Scott pushed me to get out of my comfort zone, so I took up jogging, which quickly became my "me time." I would leave my phone at home so no one could interrupt me. Before long, the weight was flying off.
I was changing in ways I couldn't have imagined, and sometimes this caused friction with my family. They were used to the person I'd been, not the one I was becoming. The old me would drop my plans at the last minute if one of my siblings asked me to. The new me wouldn't miss a workout for the world. One time, some relatives invited me to a barbecue, but since I knew there wouldn't be anything healthy for me to eat, I passed — and they weren't happy about it. After a while I stopped getting invited out as often as I used to. Now I know how to be social and still stay on track: I'll eat before an event or bring a healthy dish of my own.
My family has also been learning from my example. After watching me prep meals, my mom started eating quinoa and cooking with coconut oil. And my sister-in-law makes smoothies a part of her breakfast now.

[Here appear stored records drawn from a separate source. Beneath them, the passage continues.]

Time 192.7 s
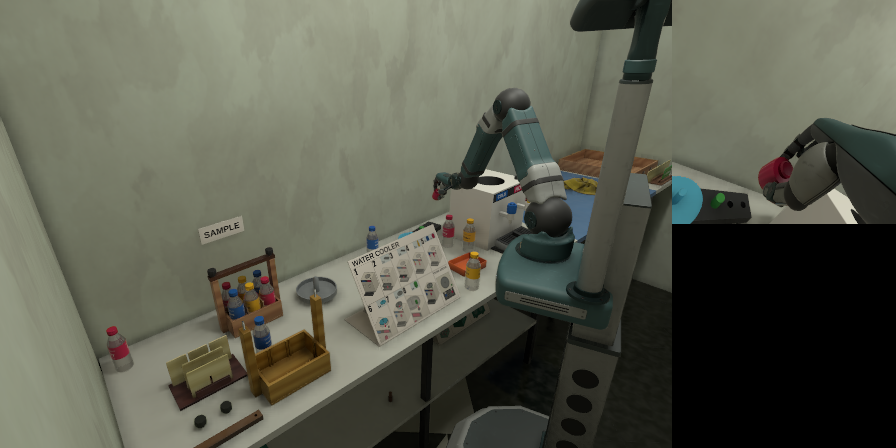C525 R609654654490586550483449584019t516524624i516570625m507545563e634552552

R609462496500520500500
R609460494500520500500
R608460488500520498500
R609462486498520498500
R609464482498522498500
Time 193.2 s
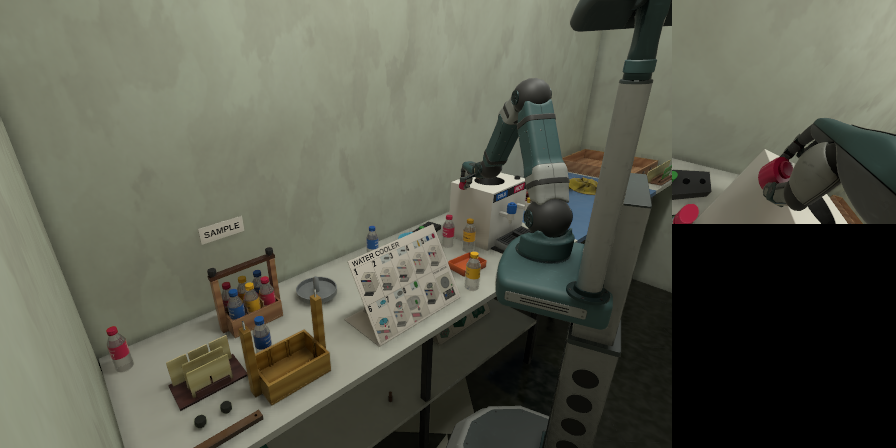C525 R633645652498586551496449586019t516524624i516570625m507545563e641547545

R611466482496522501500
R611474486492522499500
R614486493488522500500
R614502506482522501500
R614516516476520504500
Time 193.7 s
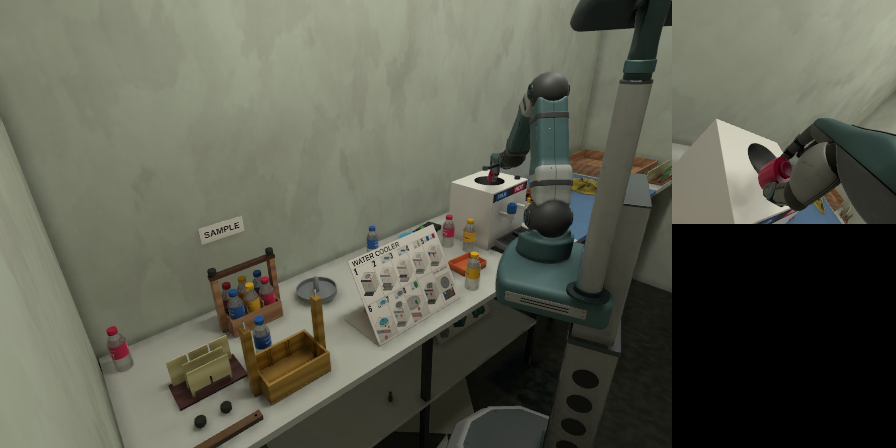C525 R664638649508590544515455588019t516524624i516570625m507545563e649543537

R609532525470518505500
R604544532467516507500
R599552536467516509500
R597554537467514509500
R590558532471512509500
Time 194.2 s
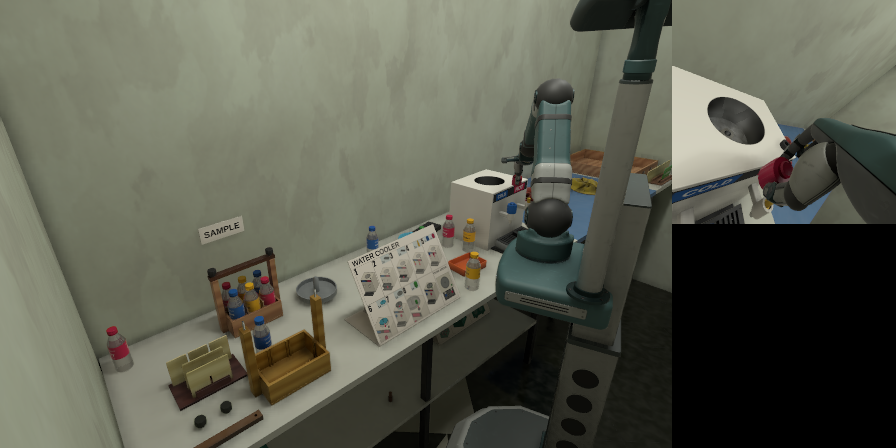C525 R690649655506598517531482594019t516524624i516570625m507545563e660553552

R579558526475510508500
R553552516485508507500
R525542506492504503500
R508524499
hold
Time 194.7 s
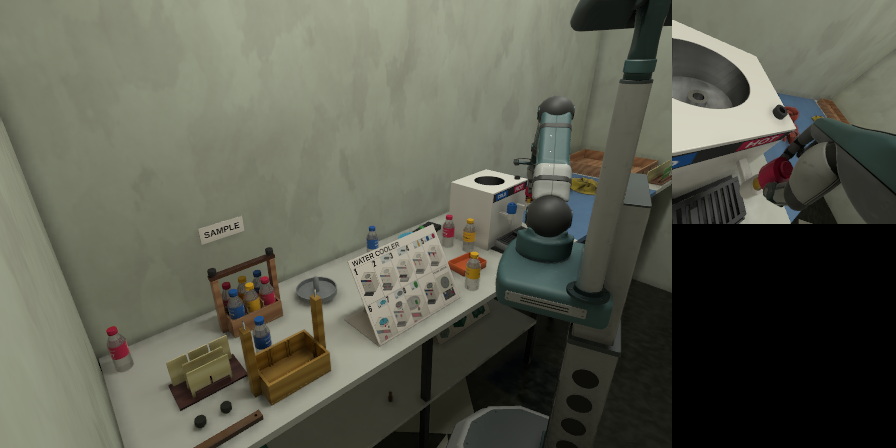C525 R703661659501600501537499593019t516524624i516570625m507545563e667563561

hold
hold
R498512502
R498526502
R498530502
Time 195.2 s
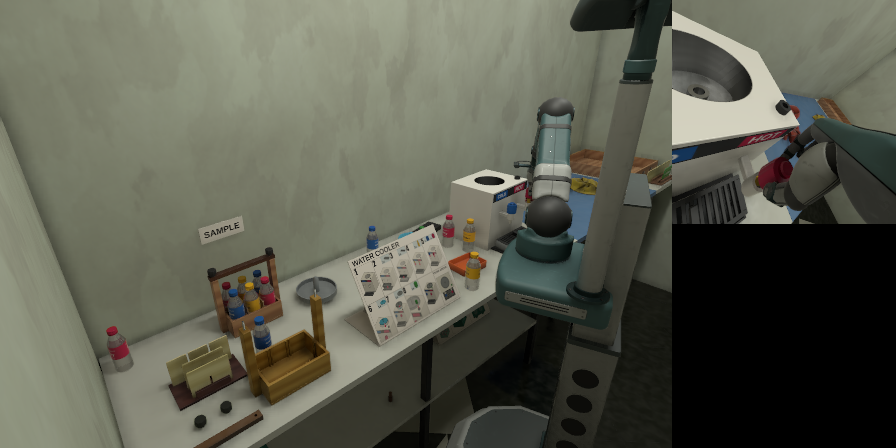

In 2012, I was laid off and decided to become a personal trainer. Obesity is such a huge problem in the Hispanic community. Every time I see an overweight Latina, I see the old me and I want to help. My mom told me recently that she looks at me and thinks, Si, se puede. It means "Yes, you can." That's what I tell my clients, too.
Sandra's Game Changers
Stick to your guns"I didn't reschedule my fitness plans to accommodate my family or friends. When I took myself seriously, they did too."
Tinker with family recipes"I found ways to make my favorite Mexican foods healthier, like filling chiles rellenos with ground turkey rather than cheese, and roasting them instead of frying."
Say yes to new things"I decided to shake up my workout by playing basketball. It's harder than it looks!"